Vantagens Competitivas da Economia Portuguesa

A economia portuguesa possui diversas vantagens competitivas que urge potenciar, mas também mantém todo um conjunto de desvantagens competitivas que é preciso atenuar.
Portugal dispõe de uma rede rodoviária de elevada capilaridade, o que permite, uma eficiente circulação de mercadorias de norte a sul do país, e com boas ligações à Europa.
Ainda neste âmbito, no setor das telecomunicações, o país posiciona-se muito à frente da média europeia no que se refere à cobertura de serviços básicos de banda larga e de serviços de banda larga super-rápida e tem uma penetração de comunicações móveis entre as mais altas da Europa.
Outra das vantagens competitivas de Portugal é a língua portuguesa, que é hoje falada por mais de 250 milhões de pessoas em países com grande potencial económico, e que são já importantes parceiros económicos de Portugal.
Este aspeto é particularmente relevante no que diz respeito à relação com os países africanos, em especial os PALOP’s, que se constituem como mercado privilegiado para as empresas portuguesas, não apenas pelas profundas relações históricas existentes mas também pela partilha linguística e cultural.
A posição geoestratégica do território nacional, coloca o País no centro de múltiplas transações comerciais e posiciona-nos vantajosamente enquanto porta privilegiada de saída e entrada de bens e serviços na Europa.
Portugal possui ainda a 3.ª maior Zona Económica Exclusiva da União Europeia e a 11.ª do mundo, traduzindo-se este ativo natural num enorme potencial para a economia do mar e toda a atividade produtiva que a inclui a montante e a jusante.
Fatores como a segurança, leque de recursos naturais e as características únicas da população portuguesa contribuem também para que Portugal se destaque muito positivamente no contexto internacional.
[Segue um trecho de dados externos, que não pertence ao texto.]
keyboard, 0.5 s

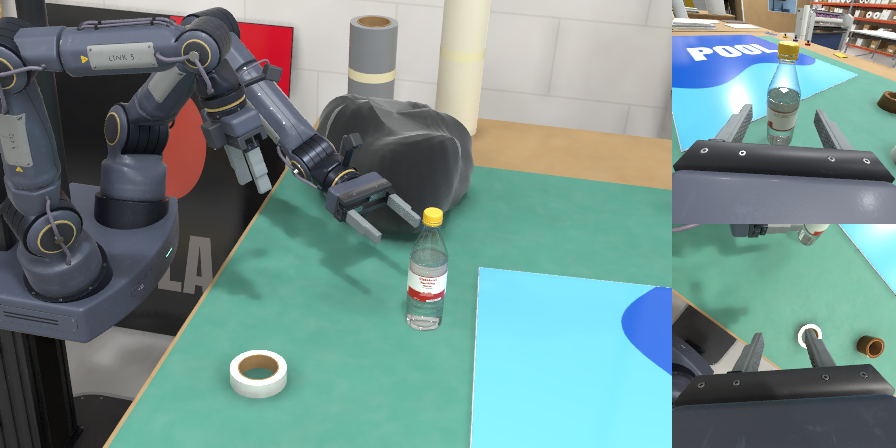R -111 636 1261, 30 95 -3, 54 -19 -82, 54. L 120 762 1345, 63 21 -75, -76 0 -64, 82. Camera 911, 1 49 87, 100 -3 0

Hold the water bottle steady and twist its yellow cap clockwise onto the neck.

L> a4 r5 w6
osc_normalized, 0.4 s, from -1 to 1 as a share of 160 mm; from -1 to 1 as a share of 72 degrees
Estes fatores contribuem de forma decisiva para a competitividade do setor do turismo, como um fator de dinamização dos outros setores económicos, reforçando o reconhecimento de Portugal e dos seus produtos junto das principais economias mundiais.
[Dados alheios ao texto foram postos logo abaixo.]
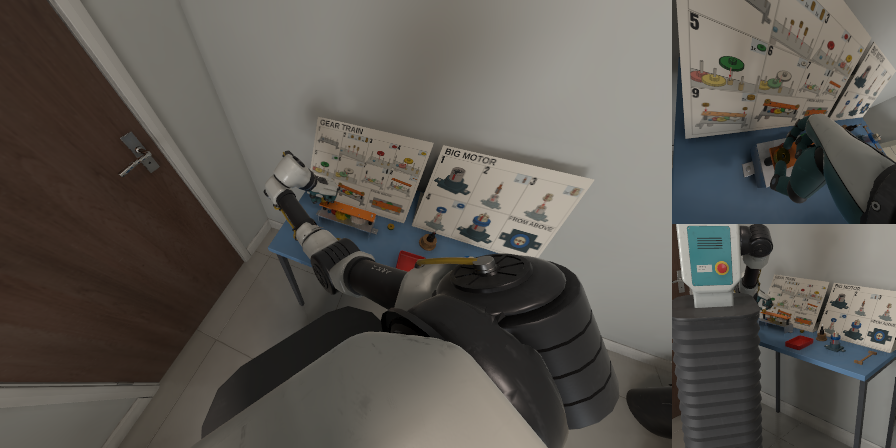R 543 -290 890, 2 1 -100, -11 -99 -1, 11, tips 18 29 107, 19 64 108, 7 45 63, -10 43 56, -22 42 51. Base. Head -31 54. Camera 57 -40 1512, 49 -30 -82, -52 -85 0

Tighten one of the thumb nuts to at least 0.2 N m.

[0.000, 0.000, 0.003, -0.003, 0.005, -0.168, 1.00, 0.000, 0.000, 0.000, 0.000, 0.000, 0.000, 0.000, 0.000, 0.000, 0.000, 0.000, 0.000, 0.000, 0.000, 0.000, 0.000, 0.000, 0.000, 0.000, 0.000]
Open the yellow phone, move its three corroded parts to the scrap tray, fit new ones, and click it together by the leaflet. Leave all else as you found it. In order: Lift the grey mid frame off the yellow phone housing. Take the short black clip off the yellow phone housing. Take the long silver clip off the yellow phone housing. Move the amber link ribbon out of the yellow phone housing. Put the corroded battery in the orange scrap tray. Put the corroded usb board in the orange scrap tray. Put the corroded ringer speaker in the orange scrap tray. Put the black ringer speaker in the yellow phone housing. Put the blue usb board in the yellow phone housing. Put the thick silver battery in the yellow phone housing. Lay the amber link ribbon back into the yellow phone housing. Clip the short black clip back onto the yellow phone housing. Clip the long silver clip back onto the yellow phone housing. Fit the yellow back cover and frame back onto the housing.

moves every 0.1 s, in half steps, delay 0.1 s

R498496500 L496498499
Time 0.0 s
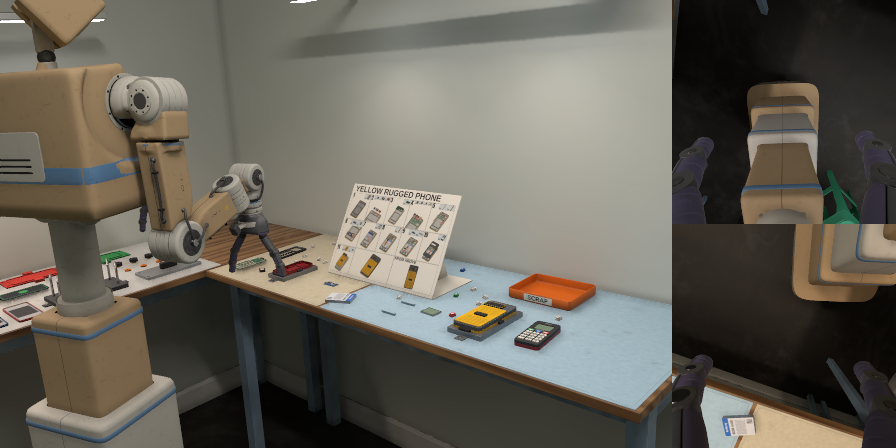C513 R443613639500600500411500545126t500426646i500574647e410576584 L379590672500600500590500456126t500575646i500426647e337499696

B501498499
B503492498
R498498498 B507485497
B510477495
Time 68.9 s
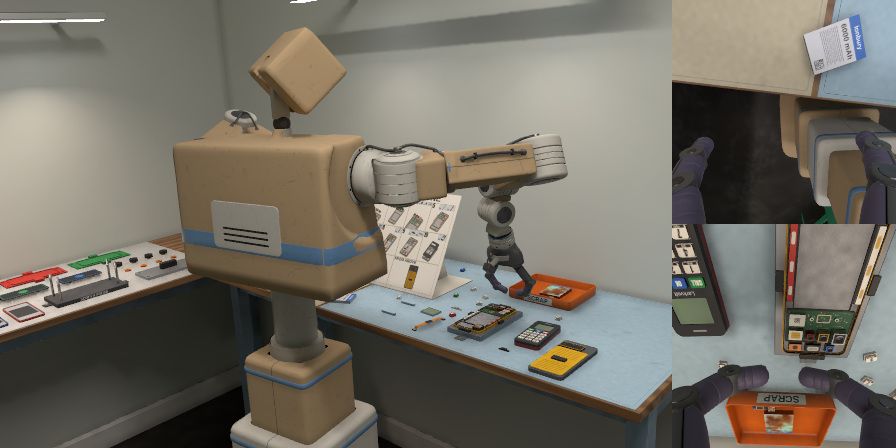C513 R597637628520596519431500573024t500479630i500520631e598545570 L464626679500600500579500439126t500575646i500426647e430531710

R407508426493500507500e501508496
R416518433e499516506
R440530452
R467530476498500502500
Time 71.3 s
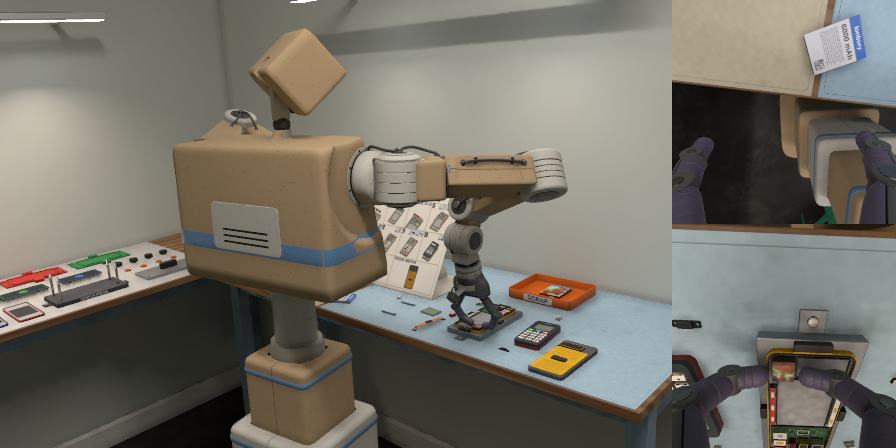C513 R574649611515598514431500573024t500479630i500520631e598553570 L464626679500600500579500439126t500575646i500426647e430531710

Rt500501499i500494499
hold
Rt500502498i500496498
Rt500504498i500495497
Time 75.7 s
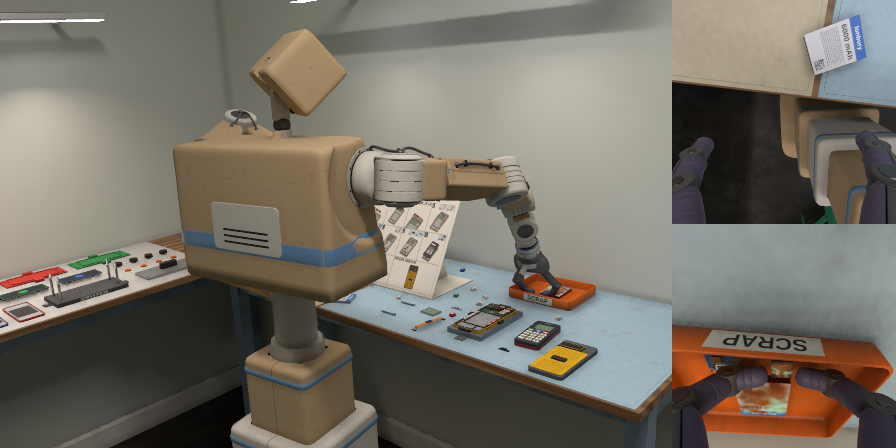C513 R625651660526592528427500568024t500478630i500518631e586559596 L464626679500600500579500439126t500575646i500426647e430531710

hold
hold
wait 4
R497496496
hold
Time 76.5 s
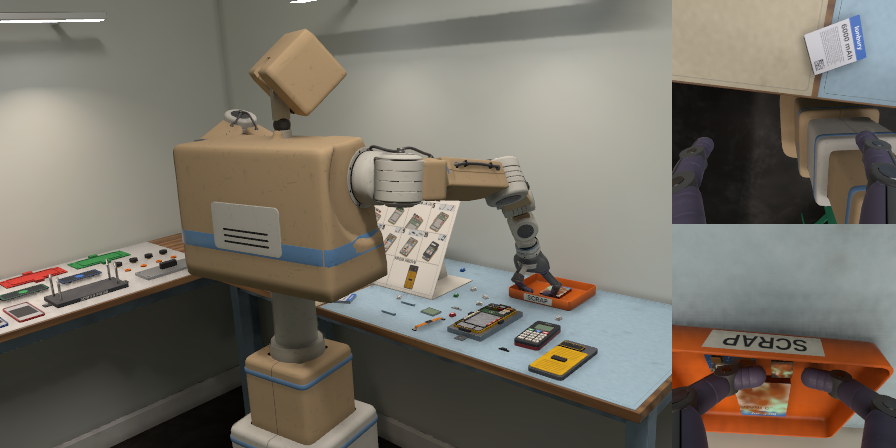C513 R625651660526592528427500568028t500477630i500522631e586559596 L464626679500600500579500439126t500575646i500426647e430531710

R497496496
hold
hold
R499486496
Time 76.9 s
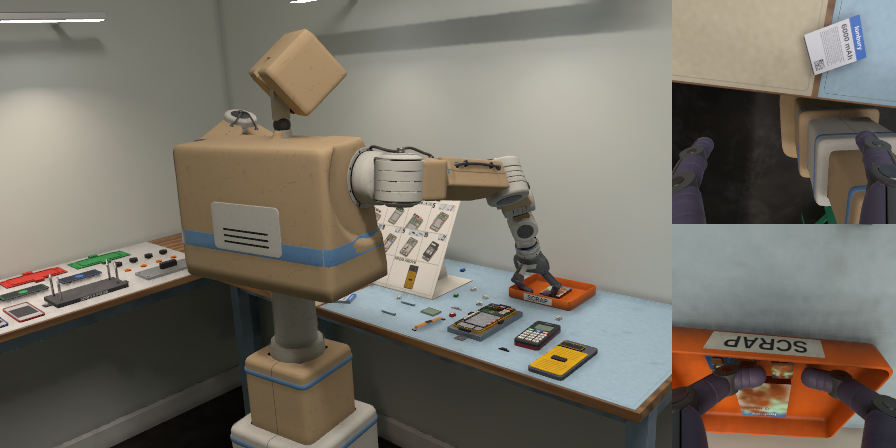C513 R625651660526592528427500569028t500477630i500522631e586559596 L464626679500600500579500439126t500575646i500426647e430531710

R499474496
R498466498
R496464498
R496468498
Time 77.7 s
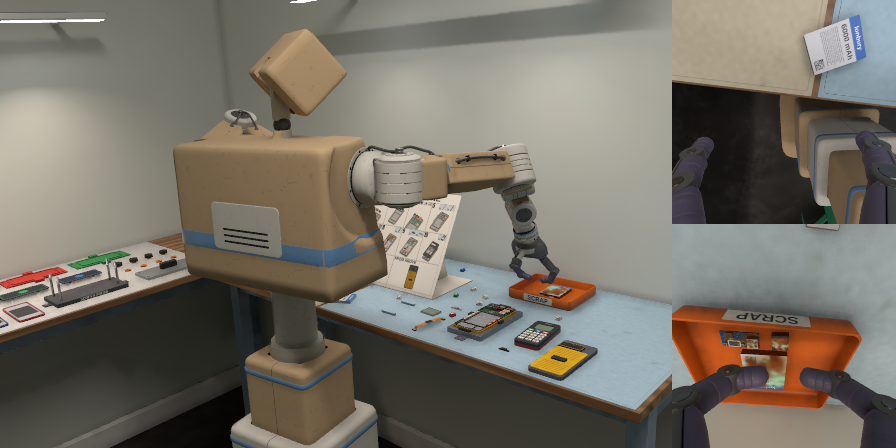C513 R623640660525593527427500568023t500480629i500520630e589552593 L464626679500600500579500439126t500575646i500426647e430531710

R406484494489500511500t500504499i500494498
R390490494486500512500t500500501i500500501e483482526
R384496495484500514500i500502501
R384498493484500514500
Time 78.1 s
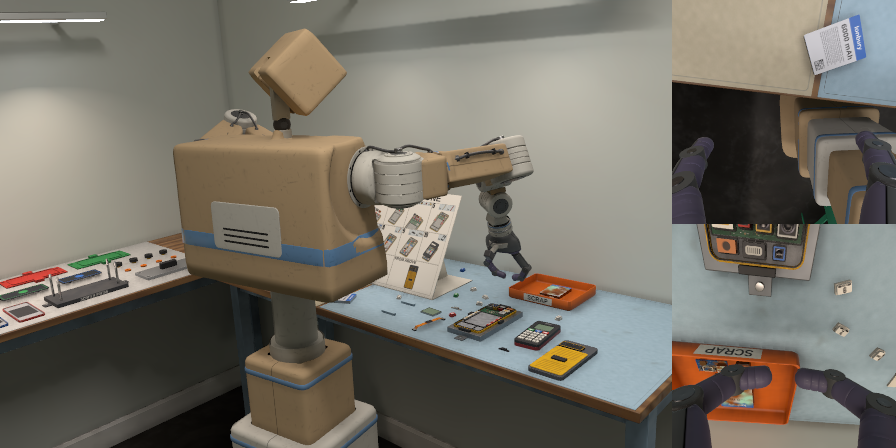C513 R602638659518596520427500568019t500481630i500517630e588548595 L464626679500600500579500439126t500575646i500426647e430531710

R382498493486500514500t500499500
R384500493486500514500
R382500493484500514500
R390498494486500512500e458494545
Portugal apresenta também um número crescente de empresas com atividades de inovação e um acréscimo de despesas em I&D no investimento empresarial.
Por fim há que destacar a grande resiliência do tecido empresarial português face às dificuldades de contexto e desafios estruturais enfatizados durante os últimos anos.
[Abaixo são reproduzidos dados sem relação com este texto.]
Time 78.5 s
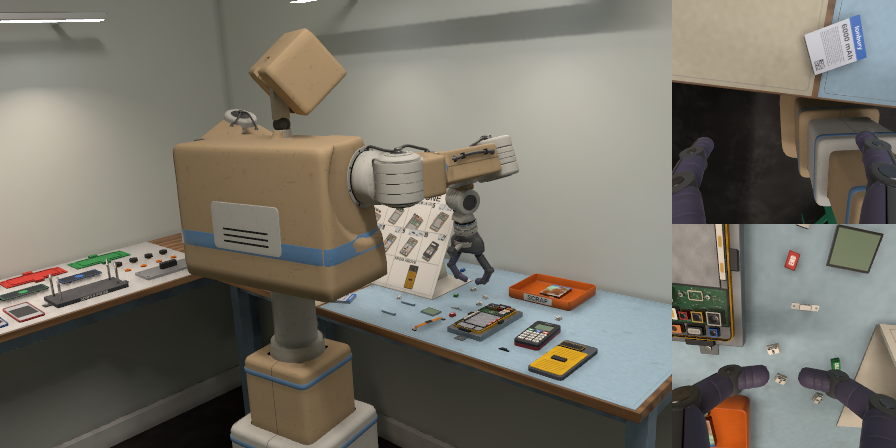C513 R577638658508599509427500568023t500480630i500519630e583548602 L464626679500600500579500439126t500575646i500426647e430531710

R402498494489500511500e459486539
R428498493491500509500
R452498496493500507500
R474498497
A capacidade de exportar produtos e serviços apostando cada vez mais numa proposta de valor diferenciada é uma estratégia de sucesso comprovada e que deverá ser replicada para o relançamento da economia nacional.
Entre os fatores menos positivos que são habitualmente atribuídos à economia nacional encontram-se a burocracia e os procedimentos excessivos, deficiências na articulação do sistema educativo com as necessidades do mercado de trabalho, a insuficiente ligação universidades/empresas, o baixo número de patentes por habitante e a lentidão da justiça.
Muitos destes problemas foram alvo de importantes reformas recentes e que urge continuar a implementar.